Real-time reverse transcriptase PCR (rRT-PCR) is the most accurate method for the detection of dengue virus (DENV) and yellow fever virus (YFV) in acute illness. However, performing rRT-PCR is not feasible for many laboratories in regions of endemicity. The current study compared new reverse transcription–insulated isothermal PCRs (the POCKIT DENV and YFV reagent sets) with laboratory-developed rRT-PCRs for both viruses using clinical samples and viral strains from different endemic regions. Sensitivity and specificity of the POCKIT DENV Reagent Set were 87.2% (68/78 samples) and 98.2% of samples (54/55), respectively. The YFV reagent set demonstrated sensitive detection of YFV RNA from six viral strains down to an estimated concentration of 2.5 log10 copies/mL and proved to be specific for YFV. Although the POCKIT assays require RNA extraction, they may provide accurate and less-complex options for molecular testing in laboratory settings where rRT-PCR is not practical.

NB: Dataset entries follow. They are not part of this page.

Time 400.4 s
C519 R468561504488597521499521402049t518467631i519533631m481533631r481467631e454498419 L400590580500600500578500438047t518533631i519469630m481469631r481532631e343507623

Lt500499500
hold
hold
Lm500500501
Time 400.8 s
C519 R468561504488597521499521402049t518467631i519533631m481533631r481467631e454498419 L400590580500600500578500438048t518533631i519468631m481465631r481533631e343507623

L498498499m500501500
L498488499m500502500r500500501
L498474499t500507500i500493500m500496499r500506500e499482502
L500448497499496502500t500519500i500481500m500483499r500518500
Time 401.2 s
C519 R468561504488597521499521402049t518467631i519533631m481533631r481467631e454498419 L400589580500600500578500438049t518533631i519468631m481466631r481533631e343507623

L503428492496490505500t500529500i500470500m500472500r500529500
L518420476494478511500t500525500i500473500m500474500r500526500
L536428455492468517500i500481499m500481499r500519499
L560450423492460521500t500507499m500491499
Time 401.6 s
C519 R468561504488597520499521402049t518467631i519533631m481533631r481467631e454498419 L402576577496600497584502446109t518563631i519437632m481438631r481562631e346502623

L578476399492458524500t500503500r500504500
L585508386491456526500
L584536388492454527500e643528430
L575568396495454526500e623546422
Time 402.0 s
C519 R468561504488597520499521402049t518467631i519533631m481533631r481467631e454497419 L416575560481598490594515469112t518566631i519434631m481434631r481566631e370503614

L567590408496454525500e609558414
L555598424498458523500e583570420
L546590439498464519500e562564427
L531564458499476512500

The genus Flavivirus includes dengue virus (DENV), the most common human arbovirus worldwide, and yellow fever virus (YFV), which remains a significant public health threat despite the availability of an effective vaccine.14 Both pathogens present diagnostic challenges in regions of endemicity.36 Real-time reverse transcriptase PCR (rRT-PCR) is the most accurate method for DENV and YFV detection during acute infection, although viral RNA may only be detectable in serum or plasma for 5–7 days after symptom onset.4,6 In resource-limited settings, few laboratories have the capacity to perform high-complexity molecular testing, and results from national or regional reference laboratories are not available in a clinically relevant time frame. As a result, patients may receive a clinical diagnosis that is inaccurate for differentiating DENV or YFV from many other causes of acute febrile illness.24 Timely diagnosis and initiation of management for dengue improve clinical outcomes.2 Similar data are not available for yellow fever, where early detection may be particularly important, given the high case-fatality rate for severe cases.4 Rapid diagnostics are available for the detection of DENV nonstructural protein 1 (NS1) and anti-DENV IgM, but these are significantly less sensitive than rRT-PCR during acute infection.6,7 Testing for anti-YFV IgM is often limited to reference laboratories. For both DENV and YFV, IgM is not reliably detectable until 5 days after symptom onset, and significant cross-reactivity occurs between flaviviruses.3,4,6,8

Recently, a hydrolysis probe–based reverse transcription–insulated isothermal PCR has been developed for the detection of DENV in serum (POCKIT DENV Reagent Set, GeneReach Biotechnology, Taichung City, Taiwan).913 This assay can be performed on a handheld battery-powered instrument that is inexpensive relative to the costs of real-time PCR instruments. Although assay comparisons between the DENV reagent set and an FDA-cleared DENV rRT-PCR have been reported,9,10 independent evaluations of this assay have not been published. In addition, no data have been published regarding the performance of the POCKIT YFV Reagent Set. The objectives of the current study were to evaluate both reagent sets using a diverse set of clinical samples and/or reference viral strains from different regions of endemicity and to compare assay performance with sensitive laboratory-developed rRT-PCRs for each pathogen.14,15

Evaluation of the POCKIT DENV Reagent Set was performed using pre-collected clinical samples from sites in Guatemala (DENV-2 and -3), Paraguay (DENV-1 and -4), and Sri Lanka (DENV-2). Samples had been obtained from patients with a suspected arboviral illness within the first 7 days of symptom-onset as part of ongoing arboviral studies (Guatemala and Paraguay) or routine clinical care (Sri Lanka). Sera were collected in Paraguay and Sri Lanka, whereas plasma and whole blood samples were collected in Guatemala. This research protocol was reviewed and approved by the Emory University Institutional Review Board (Protocol 91162). All statistical analyses were performed using GraphPad software (v. 8.1.1, GraphPad, San Diego, CA).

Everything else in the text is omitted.